Spain bans Oxford-AstraZeneca vaccine for over-55s as jab restricted by health authority | World | News


Spanish health chiefs have followed France, Germany, Italy and Austria in imposing age restrictions on the vaccine amid concerns over a lack of data on it use on the elderly.  The decision came just hours after UK drugs regulators received extra trial data from AstraZeneca supports their view that the vaccine, developed by scientists at Oxford University, is effective in the elderly.

Britain has been rolling out the shot among all age groups after the Medicines and Healthcare products Regulatory Agency (MHRA) was the first regulator to approve it in December.

Munir Pirmohamed, Chair of the Commission on Human Medicines’ Covid-19 Vaccines Benefit Risk Expert Working Group said British regulators had noticed the smaller number of under-65s in the data when they approved the vaccine.

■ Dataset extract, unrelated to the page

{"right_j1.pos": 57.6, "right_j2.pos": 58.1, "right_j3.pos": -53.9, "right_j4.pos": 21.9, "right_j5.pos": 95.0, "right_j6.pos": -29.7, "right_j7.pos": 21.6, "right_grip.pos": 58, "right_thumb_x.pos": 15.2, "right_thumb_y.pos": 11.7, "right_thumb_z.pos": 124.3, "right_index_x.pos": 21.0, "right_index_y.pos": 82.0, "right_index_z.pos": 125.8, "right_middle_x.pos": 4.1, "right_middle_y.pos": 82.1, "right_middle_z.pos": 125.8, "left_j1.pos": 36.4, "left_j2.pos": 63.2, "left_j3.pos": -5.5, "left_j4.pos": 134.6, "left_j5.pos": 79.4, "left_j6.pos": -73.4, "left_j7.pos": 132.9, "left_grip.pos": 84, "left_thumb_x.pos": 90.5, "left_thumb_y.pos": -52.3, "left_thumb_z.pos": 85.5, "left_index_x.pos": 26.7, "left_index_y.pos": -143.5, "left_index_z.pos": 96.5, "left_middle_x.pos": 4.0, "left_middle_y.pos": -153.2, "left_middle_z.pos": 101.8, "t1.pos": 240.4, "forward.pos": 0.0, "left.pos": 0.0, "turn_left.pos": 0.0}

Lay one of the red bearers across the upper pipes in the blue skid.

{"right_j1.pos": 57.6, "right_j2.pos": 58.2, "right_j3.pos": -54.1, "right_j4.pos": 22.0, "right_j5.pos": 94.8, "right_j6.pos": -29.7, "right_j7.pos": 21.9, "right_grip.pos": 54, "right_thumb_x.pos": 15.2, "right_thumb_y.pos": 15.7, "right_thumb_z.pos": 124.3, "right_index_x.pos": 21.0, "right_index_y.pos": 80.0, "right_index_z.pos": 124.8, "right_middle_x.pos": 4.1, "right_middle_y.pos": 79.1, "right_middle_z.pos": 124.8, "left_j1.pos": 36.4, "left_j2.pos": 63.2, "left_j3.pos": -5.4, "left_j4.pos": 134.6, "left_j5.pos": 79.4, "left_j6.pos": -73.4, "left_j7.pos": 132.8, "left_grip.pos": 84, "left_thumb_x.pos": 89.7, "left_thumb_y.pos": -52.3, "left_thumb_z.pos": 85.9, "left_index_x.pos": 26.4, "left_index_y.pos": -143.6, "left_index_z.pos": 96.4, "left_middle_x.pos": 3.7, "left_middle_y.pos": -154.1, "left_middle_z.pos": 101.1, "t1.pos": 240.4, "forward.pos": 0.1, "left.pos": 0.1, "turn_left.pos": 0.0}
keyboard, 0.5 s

He said: “Nevertheless, there was no evidence that those people over 65 were not getting evidence of efficacy.

“Since then we’ve seen more data coming through from AstraZeneca as more people are completing the trial, which highlights again that efficacy in the elderly is seen, and there’s no evidence of lack of efficacy.”

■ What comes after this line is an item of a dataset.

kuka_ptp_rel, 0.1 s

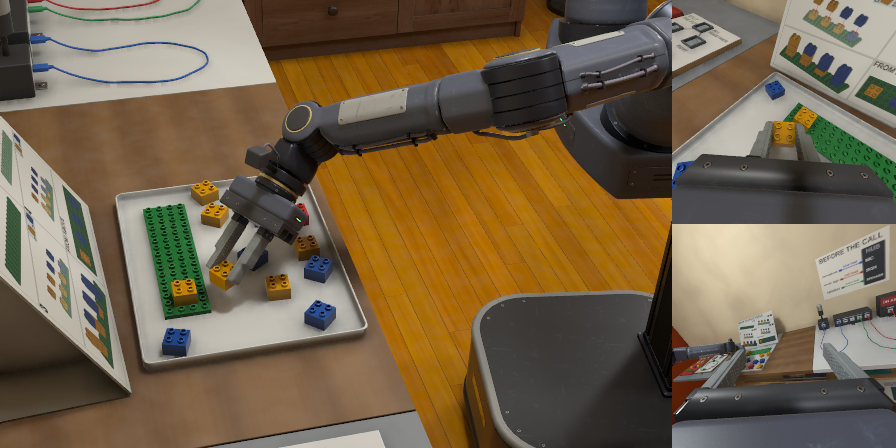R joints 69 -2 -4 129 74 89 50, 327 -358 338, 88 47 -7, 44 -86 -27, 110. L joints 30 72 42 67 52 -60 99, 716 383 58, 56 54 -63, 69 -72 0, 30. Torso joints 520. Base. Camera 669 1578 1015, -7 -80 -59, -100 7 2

Dr  Pirmohamed said elderly people were generating strong immune responses, and said that the most important thing was that both AstraZeneca’s vaccine and a shot developed by Pfizer and BioNTech were preventing serious disease and deaths.

European Commission President Ursula von der Leyen has said that the EU has decided not to compromise on safety as she defends the slower pace of approval of shots in the bloc.

MHRA Chief Executive June Raine defended the regulator’s standards when asked if the UK had compromised on safety and efficacy standards.

She said: “I think our position is very clear in terms of the rigorous science that MHRA pursues in the interests of public confidence, public safety, and the effectiveness of these important vaccines.”

Trials have also suggested the vaccine is successful against new strains of the virus.

Oxford University said it had found the vaccine had similar efficacy against the variant first identified in Kent as previously circulating strains.